For university CIOs, cyberattacks across these vast and disparate networks are moving faster. Belk noted that attackers’ “speed to compromise” has decreased, shortening the windows to mitigate harm. In 2019, organizations had roughly nine hours to detect and contain an intrusion. Today, that window has compressed to about 48 minutes.
“That’s shockingly fast,” Belk says.
Another risk area for the university is research computing. Historically, research systems have been purchased, operated and maintained by individual schools or principal investigators using grant funding, and many researchers view these systems as personal assets.
CIOs often face opposition to change: “That’s my system. You shouldn’t be having anything to do with it because it’s my research,” Belk said.
But as universities view research as a more explicit revenue stream, CIOs are increasingly responsible for research infrastructure that must be secured like an enterprise system, Belk said.
“The business of research will change,” he said. “And when it does, it will operate more like an enterprise. The security and IT supporting it will have to match that reality.”
Focusing on the Building Blocks of Security
To navigate the complex higher education environment, Belk said CIOs need to focus on the fundamentals.
“Be really great at the basics,” he said. “We see a lot of organizations that still struggle with some of the fundamentals of monitoring their environments, controlling access. And that is something that needs to be addressed. Because if you’re struggling with the basics, you’re leaving yourself open in the first place.”
The cyber basics includes having visibility into your environment, consistent monitoring and patching, and rigorous access control, he said.
According to research from Mandiant, 33% of breaches come from exploits of software flaws, and university internet-facing systems are especially vulnerable, Belk said. Ensuring that all systems are patched “would go a long, long way” in protecting systems and data, he said.
But many recent higher-education hackers didn’t gain access through unpatched systems. They made phone calls and used social engineering to access critical systems, which underscores the importance of identity and access management – and of moving to passwordless systems, Belk said. This challenge is compounded as many university systems manage multiple Active Directories and fragmented IAM systems.

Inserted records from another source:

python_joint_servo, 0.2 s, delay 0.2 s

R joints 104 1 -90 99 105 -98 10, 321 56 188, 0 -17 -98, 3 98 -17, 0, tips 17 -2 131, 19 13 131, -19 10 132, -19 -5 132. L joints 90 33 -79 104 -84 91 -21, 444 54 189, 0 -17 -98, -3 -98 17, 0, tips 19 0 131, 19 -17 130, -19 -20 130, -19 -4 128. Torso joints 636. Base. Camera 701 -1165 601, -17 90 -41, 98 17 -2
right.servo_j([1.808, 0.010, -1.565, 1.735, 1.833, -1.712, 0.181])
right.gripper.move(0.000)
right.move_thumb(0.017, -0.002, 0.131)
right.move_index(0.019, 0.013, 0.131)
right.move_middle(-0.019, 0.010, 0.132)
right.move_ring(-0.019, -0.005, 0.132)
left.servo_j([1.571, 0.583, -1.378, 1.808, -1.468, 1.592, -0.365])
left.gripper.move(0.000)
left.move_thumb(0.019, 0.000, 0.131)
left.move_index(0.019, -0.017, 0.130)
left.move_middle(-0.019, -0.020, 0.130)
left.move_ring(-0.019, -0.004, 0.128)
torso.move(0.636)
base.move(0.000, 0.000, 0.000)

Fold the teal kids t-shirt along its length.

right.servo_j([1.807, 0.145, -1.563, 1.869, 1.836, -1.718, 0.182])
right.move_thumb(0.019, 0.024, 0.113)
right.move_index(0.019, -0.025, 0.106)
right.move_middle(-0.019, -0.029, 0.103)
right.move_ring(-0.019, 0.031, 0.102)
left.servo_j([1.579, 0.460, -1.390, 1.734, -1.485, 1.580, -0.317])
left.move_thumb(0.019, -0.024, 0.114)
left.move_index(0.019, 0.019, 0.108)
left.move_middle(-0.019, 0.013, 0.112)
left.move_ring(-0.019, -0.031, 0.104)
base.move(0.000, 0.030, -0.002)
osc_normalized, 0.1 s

Identity Management Challenges
To simplify and modernize environments, he recommends taking a phased approach, beginning with administrative staff and creating passwordless policies at the enterprise level. The next step is changing the student experience, beginning with the new incoming class, so new identity models become the default over time. Faculty and research staff working with legacy systems would be the last to migrate to passwordless systems.
“I know, by the way, for both of those,” Belk said, “In higher ed that’s easier said than done.”

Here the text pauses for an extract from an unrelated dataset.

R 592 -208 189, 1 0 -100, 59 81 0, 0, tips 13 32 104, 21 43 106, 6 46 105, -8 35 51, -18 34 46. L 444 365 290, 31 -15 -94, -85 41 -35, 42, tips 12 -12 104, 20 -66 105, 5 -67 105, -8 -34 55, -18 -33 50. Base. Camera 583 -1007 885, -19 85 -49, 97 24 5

Belk sees artificial intelligence as an area of opportunity for university CIOs, especially when it comes to addressing staffing shortages and cybersecurity.
Generative and agentic AI technologies can help CIOs address staffing shortages caused by funding constraints in areas like contracting, sourcing, compliance and legal review. “With fewer people, the work doesn’t go away,” he says. “AI becomes a way to close that gap.”
He also advises CIOs to consider partnering with researchers and faculty doing cybersecurity work at their own institutions.
“They’re usually more than willing to want to be able to demonstrate what their research can do, and it gives them and their students the opportunity to try what they’re doing in the real world,” Belk said.